Agricultores y ganaderos cuentan con la simpatía y el apoyo del Gobierno gallego frente al acuerdo de la Unión Europea con Mercosur que afecta al campo, porque va a sufrir una dura –y desleal– competencia externa. Desde San Caetano también muestran su solidaridad con la flota pesquera de bajura, que rechaza la aplicación del reglamento comunitario que obliga a instalar cámaras a bordo, a estar geolocalizados o llevar un diario de pesca electrónico. 

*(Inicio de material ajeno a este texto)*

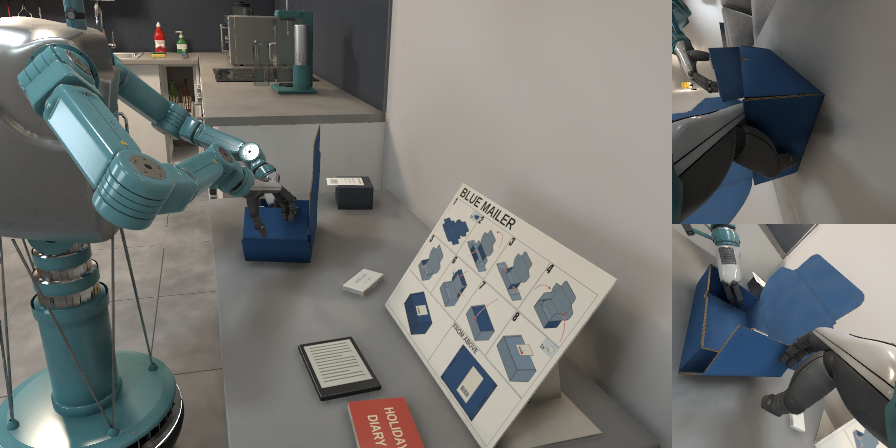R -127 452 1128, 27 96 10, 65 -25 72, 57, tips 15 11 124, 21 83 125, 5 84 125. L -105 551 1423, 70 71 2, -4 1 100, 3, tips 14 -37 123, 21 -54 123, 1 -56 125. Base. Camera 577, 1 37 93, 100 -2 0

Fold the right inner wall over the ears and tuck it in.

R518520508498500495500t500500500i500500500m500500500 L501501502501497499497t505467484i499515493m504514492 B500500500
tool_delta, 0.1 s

Harina de otro costal son las huelgas médicas, aunque también en eso el ejecutivo autonómico asiste a los toros casi desde la barrera. En Galicia, como en resto de las comunidades, las batas blancas están contra el Ministerio de Sanidad. La consellería dice trabajar para evitar una huelga general, reconociendo que algunas de las reivindicaciones le conciernen. 

Además los gestores del sistema sanitario gallego trabajan en un plan de choque para recuperar la actividad suspendida, una auténtica hemorragia asistencial.

Venezuela, un mercado marginal

A la patronal gallega la crisis de Venezuela le preocupa más bien poco. Así lo ha reiterado en los últimos días Juan Manuel Vieites. Para el presidente de la Confederación de Empresarios de Galicia, las operaciones de las empresas gallegas con la república bolivariana son "muy residuales", al punto de que en los diez primeros meses del año pasado las exportaciones apenas alcanzaron los 27,4 millones. 

Es un "mercado marginal". Lo que inquieta de verdad a Vieites es la "incertidumbre" que este tipo de conflictos generan en el panorama económico internacional, agravada por la generalizada sensación de inseguridad jurídica.

Desdramatizando la tasa turística

"Para que el sector turístico siga creciendo en Galicia necesitamos menos confrontación política y más colaboración institucional". Es lo que sostiene el director xeral de Turismo de Galicia, quien en su balance de 2025, otro año de récord, subraya que el sector supone ya cerca del 10% tanto del PIB como del empleo. 

Según Xosé Merelles, "estamos creciendo de manera sostenida y avanzamos claramente en la desestacionalización". En su opinión, "el mundo no se cae por implantar una tasa", aunque cree que quienes la defienden deben "dialogar" con los operadores y "garantizar que esos ingresos se destinan a mejorar la oferta turística".